Interessant ist die Beobachtung eines leichten Rückgangs der Fernsehdauer bei Jugendlichen von 2002 bis 2010. Mädchen sahen 2010 an Wochentagen etwa zwölf Minuten und Jungen etwa 18 Minuten weniger fern, während die Dauer am Wochenende nahezu unverändert ist (Bucksch et al., 2014). Trotz der signifikanten Abnahme der Fernsehzeit an Werktagen hat sich die gesamte Bildschirmzeit in diesem Zeitraum nicht reduziert (Bucksch et al., 2014). Die Prävalenz der Fernsehdauer war im Jahr 2010 bei Jungen etwas höher als bei Mädchen und lag zwischen zwei (Wochentag) und drei Stunden (Wochenendtag) (Bucksch et al., 2014). Heutzutage sehen nur noch knapp die Hälfte (45 Prozent) der Jugendlichen (13 bis 19 Jahre) in Deutschland täglich fern, jedoch hat jeder zweite Jugendliche einen eigenen Fernseher im Jugendzimmer (Feierabend et al., 2020). Dabei erhöht der Fernseher im privaten Raum das Risiko einer exzessiv langen Sitzdauer (Santaliestra-Pasías et al., 2013). Die tägliche Nutzungsdauer im Jahr 2018 beläuft sich bei dieser Altersgruppe auf 1,8 Stunden, wobei die Mädchen etwas mehr ferngesehen haben als Jungen (Feierabend et al., 2020).

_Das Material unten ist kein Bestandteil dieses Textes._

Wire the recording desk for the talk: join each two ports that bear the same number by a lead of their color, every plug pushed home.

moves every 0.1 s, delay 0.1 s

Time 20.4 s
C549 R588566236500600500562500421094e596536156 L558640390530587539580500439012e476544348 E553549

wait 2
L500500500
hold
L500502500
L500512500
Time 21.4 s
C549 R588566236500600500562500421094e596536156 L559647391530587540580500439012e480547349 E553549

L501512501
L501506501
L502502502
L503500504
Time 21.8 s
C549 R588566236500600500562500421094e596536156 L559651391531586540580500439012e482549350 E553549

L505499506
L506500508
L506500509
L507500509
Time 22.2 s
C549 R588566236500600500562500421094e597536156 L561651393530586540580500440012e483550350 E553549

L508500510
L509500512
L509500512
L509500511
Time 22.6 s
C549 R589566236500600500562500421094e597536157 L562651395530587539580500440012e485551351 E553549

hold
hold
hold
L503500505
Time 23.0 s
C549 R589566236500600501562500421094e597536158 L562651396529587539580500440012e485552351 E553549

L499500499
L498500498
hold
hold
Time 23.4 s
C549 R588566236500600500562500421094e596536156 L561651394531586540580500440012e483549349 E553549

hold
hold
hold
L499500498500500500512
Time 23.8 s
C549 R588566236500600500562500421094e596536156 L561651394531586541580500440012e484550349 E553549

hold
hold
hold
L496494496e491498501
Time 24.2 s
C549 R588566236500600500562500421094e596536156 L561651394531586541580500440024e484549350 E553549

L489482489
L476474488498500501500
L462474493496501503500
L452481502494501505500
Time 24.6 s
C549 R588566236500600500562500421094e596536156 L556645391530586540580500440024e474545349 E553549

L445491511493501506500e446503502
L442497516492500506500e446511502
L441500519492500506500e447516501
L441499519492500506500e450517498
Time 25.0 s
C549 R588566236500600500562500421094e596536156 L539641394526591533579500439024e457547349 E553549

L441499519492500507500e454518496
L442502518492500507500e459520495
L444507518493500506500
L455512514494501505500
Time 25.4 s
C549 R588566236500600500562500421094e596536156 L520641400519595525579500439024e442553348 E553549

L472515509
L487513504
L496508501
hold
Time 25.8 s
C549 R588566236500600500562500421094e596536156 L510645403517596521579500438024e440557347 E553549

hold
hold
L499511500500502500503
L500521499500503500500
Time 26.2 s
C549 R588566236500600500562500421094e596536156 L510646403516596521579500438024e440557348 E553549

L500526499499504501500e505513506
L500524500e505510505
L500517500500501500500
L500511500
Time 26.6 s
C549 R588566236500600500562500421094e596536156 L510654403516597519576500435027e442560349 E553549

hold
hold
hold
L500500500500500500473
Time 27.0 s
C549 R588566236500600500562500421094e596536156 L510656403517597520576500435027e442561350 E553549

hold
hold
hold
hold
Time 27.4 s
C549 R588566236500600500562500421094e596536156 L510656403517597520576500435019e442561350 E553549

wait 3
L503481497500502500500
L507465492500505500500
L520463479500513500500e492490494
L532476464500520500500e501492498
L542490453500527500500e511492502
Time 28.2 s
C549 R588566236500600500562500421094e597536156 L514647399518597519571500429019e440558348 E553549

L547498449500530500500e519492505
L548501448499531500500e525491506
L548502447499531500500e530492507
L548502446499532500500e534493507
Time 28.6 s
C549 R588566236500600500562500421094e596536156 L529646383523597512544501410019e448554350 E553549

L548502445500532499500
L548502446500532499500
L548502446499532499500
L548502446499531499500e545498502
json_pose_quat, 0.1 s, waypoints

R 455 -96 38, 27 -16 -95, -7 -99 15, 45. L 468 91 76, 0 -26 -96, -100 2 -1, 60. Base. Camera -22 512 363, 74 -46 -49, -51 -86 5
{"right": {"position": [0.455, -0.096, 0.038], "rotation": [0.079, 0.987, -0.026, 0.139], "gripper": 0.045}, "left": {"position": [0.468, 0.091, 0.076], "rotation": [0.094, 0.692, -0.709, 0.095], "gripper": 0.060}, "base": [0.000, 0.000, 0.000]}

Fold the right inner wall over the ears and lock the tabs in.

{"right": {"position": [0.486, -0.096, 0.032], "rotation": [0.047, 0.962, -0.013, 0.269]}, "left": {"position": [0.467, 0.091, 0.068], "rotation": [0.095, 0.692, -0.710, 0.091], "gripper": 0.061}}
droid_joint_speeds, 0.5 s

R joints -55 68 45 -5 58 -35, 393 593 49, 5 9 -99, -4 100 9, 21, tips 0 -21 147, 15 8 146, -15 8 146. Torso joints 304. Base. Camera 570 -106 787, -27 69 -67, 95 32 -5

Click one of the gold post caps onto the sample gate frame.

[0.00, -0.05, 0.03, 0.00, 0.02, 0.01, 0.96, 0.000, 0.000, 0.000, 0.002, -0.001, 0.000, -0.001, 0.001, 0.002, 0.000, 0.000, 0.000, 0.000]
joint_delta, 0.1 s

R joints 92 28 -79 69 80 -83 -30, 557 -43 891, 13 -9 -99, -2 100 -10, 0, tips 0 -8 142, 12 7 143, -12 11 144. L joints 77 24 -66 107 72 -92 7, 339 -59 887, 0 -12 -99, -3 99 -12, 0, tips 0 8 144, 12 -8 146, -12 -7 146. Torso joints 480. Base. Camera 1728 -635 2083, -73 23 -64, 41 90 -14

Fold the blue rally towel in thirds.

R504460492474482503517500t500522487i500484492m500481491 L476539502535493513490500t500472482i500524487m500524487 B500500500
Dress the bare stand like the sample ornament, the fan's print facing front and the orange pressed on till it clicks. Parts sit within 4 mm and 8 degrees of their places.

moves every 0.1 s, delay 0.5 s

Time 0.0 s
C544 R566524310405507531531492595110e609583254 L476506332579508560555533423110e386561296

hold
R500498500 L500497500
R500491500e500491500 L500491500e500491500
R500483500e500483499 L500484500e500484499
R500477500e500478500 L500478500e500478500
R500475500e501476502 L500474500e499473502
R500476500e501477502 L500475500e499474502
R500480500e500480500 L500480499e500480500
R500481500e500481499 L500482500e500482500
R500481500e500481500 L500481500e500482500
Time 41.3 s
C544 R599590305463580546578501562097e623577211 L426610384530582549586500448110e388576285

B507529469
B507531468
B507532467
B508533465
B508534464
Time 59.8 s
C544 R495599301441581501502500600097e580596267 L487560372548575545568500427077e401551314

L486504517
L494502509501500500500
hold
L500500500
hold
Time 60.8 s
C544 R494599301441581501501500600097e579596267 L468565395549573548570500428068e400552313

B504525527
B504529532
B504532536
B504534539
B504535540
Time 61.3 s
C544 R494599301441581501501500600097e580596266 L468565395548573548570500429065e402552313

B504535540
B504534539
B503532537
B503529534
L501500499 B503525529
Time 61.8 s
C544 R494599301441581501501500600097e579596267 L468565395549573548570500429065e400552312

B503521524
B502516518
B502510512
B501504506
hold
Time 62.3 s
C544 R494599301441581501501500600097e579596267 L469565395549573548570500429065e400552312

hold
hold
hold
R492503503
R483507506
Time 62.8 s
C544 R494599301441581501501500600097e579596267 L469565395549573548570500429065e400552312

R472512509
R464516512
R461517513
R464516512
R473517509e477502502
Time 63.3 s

Zum heutigen Medienkonsum bei jüngeren Kindern (sechs bis 13 Jahre) in Deutschland berichtet die jüngste

Kinder-Internet-6 Medien-Studie (KIM, 2018), dass das Fernsehen in der Freizeit von 74 Prozent der Befragten täglich genutzt wird (Feierabend et al., 2019). Die durchschnittliche Dauer des Fernsehens beläuft sich dabei auf 82 Minuten pro Tag und 34 Prozent der Kinder haben einen eigenen Fernseher im Kinderzimmer. Trotz der Existenz vieler anderer Medien nimmt das Fernsehen in der Favoritenliste diverser Freizeitbeschäftigungen bei Mädchen den dritten und bei Jungen noch den vierten Rang ein (Feierabend et al., 2019).

Ähnlich wie von Lou (2014) berichtet, ist bei Jugendlichen in Deutschland zwischen elf und 15 Jahren laut Bucksch und Kollegen (2014) besonders die Computernutzung für Hausaufgaben, Emails, Internet, Chatten etc. angestiegen, wobei jegliche Computerspiele ausgenommen wurden. Von 2002 bis 2010 verlängerte sich die Dauer bei Mädchen signifikant um etwa eine Stunde (Bucksch et al., 2014). Erklärt wird der Zuwachs von den Autoren mit (vermehrter) schulbedingter Nutzung wie Hausaufgaben, aber auch durch mehr Chatten und Mailen (Bucksch et al., 2014). Insgesamt verbrachten deutsche Jugendliche im Jahr 2010 etwas mehr als zwei Stunden am Wochenende und etwa 1,5 Stunden an Werktagen mit einem Computer, wobei sich die Dauer zwischen den Geschlechtern kaum unterscheidet (Bucksch et al., 2014). In der heutigen Zeit werden Computer von Jugendlichen, besonders von den Jungen meistens für Spiele genutzt. Dennoch kommt das Smartphone bei 41 Prozent der Befragten für Spiele am häufigsten zum Einsatz und ist heutzutage das am weitesten verbreitete Mediengerät unter den Jugendlichen (Feierabend et al., 2020). 93 Prozent der Jugendlichen besitzen ein eigenes Smartphone und zwei Drittel der Jugendlichen haben einen eigenen Laptop oder Computer. Die durchschnittliche Prävalenz der Spieldauer allein beläuft sich pro Tag auf 81 Minuten unabhängig vom Gerät und Geschlecht (Feierabend et al., 2020). Bereits knapp ein Drittel (27 Prozent) der Kinder im Alter von sechs bis 13 Jahren nutzen täglich das Internet und 42 Prozent dieser Altersgruppe nutzen Smartphones jeden Tag. In diesen jungen Jahren besitzen bereits 39 Prozent der Kinder ein eigenes Smartphone (Feierabend et al., 2019). Die Internetnutzung der sechs bis 13-Jähringen via Handy, Smartphone und Tablet hat sich im Vergleich zur Befragung 2016 zwischen acht und 13 Prozentpunkten erhöht, wohingegen der Computer für die Internetnutzung an Relevanz leicht verloren hat (Feierabend et al., 2019).

All diese Publikationen aus den letzten zwei Jahrzehnten zeigen weltweit nicht nur eine Zunahme des Medienkonsums und der Bildschirmzeit, sondern auch eine steigende Tendenz der (übermäßig) langen Sitzdauer von Kindern und Jugendlichen. Anzunehmen ist, dass Kinder und Jugendliche seit Beginn der Covid-19 Pandemie durch Homeschooling und Kontaktbeschränkungen noch mehr Zeit mit diversen Medien und somit auch mehr Zeit sedentär verbringen.